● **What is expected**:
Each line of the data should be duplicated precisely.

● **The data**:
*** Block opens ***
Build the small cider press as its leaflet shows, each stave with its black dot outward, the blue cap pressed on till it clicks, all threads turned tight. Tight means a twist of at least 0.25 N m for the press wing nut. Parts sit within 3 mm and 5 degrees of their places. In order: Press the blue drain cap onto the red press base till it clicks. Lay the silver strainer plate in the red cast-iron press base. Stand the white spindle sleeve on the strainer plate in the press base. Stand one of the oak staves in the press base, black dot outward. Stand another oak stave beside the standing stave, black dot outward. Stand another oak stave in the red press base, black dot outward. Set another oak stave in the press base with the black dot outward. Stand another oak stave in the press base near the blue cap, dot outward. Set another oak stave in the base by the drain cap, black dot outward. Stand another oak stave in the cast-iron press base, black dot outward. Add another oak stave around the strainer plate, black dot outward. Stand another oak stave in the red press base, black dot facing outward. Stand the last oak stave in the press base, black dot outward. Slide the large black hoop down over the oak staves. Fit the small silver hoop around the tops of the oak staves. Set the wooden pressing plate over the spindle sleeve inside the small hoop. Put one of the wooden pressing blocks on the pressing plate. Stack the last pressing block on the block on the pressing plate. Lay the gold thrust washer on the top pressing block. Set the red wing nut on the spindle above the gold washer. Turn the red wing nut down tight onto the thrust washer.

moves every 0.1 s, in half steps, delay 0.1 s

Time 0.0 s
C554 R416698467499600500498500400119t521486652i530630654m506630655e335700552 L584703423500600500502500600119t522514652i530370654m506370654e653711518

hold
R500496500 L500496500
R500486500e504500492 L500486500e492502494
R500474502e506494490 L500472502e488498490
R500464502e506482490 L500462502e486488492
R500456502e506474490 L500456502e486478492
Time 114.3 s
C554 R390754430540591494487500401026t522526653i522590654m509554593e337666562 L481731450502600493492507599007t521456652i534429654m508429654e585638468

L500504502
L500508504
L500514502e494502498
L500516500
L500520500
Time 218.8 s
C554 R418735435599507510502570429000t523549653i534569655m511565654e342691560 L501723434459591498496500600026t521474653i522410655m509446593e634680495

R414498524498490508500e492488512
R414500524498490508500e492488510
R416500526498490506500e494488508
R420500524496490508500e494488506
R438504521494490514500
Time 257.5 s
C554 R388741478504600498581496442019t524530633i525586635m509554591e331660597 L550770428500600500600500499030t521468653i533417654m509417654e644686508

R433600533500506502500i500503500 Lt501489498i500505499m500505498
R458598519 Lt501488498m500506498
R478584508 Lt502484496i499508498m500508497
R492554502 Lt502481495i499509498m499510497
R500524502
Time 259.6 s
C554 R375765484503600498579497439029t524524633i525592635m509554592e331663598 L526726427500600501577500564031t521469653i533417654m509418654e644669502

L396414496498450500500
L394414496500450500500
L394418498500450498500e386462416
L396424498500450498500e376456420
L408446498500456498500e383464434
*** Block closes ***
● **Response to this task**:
Build the small cider press as its leaflet shows, each stave with its black dot outward, the blue cap pressed on till it clicks, all threads turned tight. Tight means a twist of at least 0.25 N m for the press wing nut. Parts sit within 3 mm and 5 degrees of their places. In order: Press the blue drain cap onto the red press base till it clicks. Lay the silver strainer plate in the red cast-iron press base. Stand the white spindle sleeve on the strainer plate in the press base. Stand one of the oak staves in the press base, black dot outward. Stand another oak stave beside the standing stave, black dot outward. Stand another oak stave in the red press base, black dot outward. Set another oak stave in the press base with the black dot outward. Stand another oak stave in the press base near the blue cap, dot outward. Set another oak stave in the base by the drain cap, black dot outward. Stand another oak stave in the cast-iron press base, black dot outward. Add another oak stave around the strainer plate, black dot outward. Stand another oak stave in the red press base, black dot facing outward. Stand the last oak stave in the press base, black dot outward. Slide the large black hoop down over the oak staves. Fit the small silver hoop around the tops of the oak staves. Set the wooden pressing plate over the spindle sleeve inside the small hoop. Put one of the wooden pressing blocks on the pressing plate. Stack the last pressing block on the block on the pressing plate. Lay the gold thrust washer on the top pressing block. Set the red wing nut on the spindle above the gold washer. Turn the red wing nut down tight onto the thrust washer.

moves every 0.1 s, in half steps, delay 0.1 s

Time 0.0 s
C554 R416698467499600500498500400119t521486652i530630654m506630655e335700552 L584703423500600500502500600119t522514652i530370654m506370654e653711518

hold
R500496500 L500496500
R500486500e504500492 L500486500e492502494
R500474502e506494490 L500472502e488498490
R500464502e506482490 L500462502e486488492
R500456502e506474490 L500456502e486478492
Time 114.3 s
C554 R390754430540591494487500401026t522526653i522590654m509554593e337666562 L481731450502600493492507599007t521456652i534429654m508429654e585638468

L500504502
L500508504
L500514502e494502498
L500516500
L500520500
Time 218.8 s
C554 R418735435599507510502570429000t523549653i534569655m511565654e342691560 L501723434459591498496500600026t521474653i522410655m509446593e634680495

R414498524498490508500e492488512
R414500524498490508500e492488510
R416500526498490506500e494488508
R420500524496490508500e494488506
R438504521494490514500
Time 257.5 s
C554 R388741478504600498581496442019t524530633i525586635m509554591e331660597 L550770428500600500600500499030t521468653i533417654m509417654e644686508

R433600533500506502500i500503500 Lt501489498i500505499m500505498
R458598519 Lt501488498m500506498
R478584508 Lt502484496i499508498m500508497
R492554502 Lt502481495i499509498m499510497
R500524502
Time 259.6 s
C554 R375765484503600498579497439029t524524633i525592635m509554592e331663598 L526726427500600501577500564031t521469653i533417654m509418654e644669502

L396414496498450500500
L394414496500450500500
L394418498500450498500e386462416
L396424498500450498500e376456420
L408446498500456498500e383464434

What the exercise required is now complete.